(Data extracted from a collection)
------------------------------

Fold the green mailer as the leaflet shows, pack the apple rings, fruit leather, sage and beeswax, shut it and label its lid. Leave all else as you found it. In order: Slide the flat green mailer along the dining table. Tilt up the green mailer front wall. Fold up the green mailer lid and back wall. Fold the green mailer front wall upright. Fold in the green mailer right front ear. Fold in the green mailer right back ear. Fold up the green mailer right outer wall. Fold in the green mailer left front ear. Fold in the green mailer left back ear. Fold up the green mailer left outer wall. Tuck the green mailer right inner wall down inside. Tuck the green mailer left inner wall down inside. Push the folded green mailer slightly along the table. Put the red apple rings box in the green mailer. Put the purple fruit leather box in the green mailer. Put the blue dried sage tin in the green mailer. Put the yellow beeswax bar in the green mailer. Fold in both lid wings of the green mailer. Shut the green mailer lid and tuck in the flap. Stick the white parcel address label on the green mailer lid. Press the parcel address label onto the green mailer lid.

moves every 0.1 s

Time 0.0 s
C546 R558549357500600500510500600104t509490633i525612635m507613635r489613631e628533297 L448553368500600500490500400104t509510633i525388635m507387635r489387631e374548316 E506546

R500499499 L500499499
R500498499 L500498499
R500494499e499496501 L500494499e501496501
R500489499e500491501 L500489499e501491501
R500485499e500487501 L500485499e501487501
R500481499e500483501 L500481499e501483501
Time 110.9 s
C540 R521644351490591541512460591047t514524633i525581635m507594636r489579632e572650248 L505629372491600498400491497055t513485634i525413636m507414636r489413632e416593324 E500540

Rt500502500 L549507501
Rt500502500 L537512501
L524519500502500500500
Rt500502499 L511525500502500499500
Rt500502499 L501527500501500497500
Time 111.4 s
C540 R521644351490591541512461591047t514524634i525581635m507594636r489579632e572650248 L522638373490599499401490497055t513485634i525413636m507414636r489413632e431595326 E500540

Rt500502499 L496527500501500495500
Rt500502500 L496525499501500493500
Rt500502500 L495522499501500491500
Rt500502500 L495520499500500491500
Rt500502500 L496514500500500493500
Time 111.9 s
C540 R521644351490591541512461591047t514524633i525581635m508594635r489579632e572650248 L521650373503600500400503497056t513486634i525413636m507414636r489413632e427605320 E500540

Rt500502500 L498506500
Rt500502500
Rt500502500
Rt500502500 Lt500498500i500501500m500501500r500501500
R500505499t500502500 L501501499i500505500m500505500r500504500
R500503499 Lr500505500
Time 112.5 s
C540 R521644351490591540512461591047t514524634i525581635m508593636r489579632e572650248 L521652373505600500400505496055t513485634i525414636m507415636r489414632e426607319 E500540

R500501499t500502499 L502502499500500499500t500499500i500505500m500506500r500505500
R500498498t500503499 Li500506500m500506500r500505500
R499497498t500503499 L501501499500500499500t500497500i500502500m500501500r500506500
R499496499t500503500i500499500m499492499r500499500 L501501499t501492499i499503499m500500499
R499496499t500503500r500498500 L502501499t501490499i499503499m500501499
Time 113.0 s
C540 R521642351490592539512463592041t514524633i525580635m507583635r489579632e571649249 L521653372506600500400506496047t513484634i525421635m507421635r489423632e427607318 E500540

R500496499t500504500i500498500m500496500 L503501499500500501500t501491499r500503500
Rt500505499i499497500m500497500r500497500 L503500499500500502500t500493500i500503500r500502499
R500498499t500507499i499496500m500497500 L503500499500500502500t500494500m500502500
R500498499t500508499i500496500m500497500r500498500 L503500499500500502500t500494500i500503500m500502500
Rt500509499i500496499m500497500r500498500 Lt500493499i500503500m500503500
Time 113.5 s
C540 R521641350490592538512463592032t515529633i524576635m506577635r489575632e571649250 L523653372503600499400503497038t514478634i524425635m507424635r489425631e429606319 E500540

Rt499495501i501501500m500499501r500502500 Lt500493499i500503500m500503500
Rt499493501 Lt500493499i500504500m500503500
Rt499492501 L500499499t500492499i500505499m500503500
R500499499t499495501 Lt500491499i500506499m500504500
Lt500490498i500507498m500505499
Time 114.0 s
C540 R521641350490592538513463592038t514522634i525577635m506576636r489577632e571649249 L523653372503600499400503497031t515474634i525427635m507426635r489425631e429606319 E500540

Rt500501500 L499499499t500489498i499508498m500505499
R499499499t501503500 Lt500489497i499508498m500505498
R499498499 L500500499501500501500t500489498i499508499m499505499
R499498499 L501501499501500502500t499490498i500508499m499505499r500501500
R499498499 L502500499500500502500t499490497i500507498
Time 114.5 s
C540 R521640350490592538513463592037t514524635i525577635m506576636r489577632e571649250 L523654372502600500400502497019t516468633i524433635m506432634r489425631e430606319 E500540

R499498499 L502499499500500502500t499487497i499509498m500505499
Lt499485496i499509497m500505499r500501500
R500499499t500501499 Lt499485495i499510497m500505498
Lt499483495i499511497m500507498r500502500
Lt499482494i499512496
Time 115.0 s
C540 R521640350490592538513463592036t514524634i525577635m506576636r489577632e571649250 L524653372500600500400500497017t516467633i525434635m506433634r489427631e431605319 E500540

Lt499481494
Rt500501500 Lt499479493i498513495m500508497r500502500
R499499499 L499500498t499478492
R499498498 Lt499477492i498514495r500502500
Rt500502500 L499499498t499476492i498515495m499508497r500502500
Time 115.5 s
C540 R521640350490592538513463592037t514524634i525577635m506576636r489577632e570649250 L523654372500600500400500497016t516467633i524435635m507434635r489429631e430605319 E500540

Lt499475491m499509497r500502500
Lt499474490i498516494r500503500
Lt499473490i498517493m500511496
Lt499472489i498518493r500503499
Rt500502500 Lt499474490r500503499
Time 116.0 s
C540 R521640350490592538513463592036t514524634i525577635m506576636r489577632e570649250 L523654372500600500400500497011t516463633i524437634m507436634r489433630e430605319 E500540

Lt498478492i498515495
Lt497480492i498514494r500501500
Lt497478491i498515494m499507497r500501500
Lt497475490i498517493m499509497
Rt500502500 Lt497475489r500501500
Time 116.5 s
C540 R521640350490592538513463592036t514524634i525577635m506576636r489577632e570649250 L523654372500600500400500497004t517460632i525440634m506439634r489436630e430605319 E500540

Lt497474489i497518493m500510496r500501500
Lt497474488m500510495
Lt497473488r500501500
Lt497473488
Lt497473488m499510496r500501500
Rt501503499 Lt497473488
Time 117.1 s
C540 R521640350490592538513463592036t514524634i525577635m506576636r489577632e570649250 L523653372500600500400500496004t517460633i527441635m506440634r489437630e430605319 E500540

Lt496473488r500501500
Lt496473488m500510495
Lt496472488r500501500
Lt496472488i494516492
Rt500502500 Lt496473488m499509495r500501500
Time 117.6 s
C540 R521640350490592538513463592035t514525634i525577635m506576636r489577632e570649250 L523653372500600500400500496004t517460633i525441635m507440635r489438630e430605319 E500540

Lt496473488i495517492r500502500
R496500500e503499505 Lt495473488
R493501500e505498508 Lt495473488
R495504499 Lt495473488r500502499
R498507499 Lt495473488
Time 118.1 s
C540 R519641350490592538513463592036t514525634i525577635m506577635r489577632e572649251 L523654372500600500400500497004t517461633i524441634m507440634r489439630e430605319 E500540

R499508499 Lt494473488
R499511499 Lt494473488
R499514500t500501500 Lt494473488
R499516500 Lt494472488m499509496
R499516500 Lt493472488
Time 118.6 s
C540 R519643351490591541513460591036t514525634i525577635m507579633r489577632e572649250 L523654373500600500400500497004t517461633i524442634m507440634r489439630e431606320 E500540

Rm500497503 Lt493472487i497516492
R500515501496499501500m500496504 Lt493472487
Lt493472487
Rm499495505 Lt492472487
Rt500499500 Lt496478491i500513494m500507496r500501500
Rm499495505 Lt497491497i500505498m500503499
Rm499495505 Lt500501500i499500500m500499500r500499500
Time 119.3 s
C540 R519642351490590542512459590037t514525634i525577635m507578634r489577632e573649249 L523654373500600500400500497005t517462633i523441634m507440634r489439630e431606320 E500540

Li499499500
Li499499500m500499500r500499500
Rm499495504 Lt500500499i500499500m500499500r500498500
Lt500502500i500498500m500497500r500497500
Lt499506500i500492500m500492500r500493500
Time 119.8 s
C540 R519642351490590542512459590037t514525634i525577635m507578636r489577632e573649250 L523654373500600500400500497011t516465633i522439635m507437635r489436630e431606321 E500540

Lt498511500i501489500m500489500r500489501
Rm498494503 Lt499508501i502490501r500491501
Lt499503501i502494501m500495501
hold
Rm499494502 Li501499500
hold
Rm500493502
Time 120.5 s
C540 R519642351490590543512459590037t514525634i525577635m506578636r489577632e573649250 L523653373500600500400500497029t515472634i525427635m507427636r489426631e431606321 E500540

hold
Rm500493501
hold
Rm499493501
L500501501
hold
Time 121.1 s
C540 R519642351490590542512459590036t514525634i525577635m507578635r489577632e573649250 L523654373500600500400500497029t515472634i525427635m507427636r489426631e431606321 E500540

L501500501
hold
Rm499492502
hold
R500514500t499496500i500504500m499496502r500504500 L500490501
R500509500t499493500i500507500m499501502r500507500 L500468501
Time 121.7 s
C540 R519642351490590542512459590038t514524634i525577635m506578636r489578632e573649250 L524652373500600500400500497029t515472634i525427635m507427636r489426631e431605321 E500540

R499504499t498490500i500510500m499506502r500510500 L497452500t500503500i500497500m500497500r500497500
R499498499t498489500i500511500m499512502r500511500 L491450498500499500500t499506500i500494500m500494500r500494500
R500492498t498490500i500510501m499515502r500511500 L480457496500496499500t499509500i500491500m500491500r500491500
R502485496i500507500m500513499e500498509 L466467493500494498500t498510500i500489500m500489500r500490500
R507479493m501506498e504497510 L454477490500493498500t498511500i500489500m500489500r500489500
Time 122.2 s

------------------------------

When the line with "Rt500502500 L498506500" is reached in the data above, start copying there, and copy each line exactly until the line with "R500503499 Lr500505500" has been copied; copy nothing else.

Rt500502500 L498506500
Rt500502500
Rt500502500
Rt500502500 Lt500498500i500501500m500501500r500501500
R500505499t500502500 L501501499i500505500m500505500r500504500
R500503499 Lr500505500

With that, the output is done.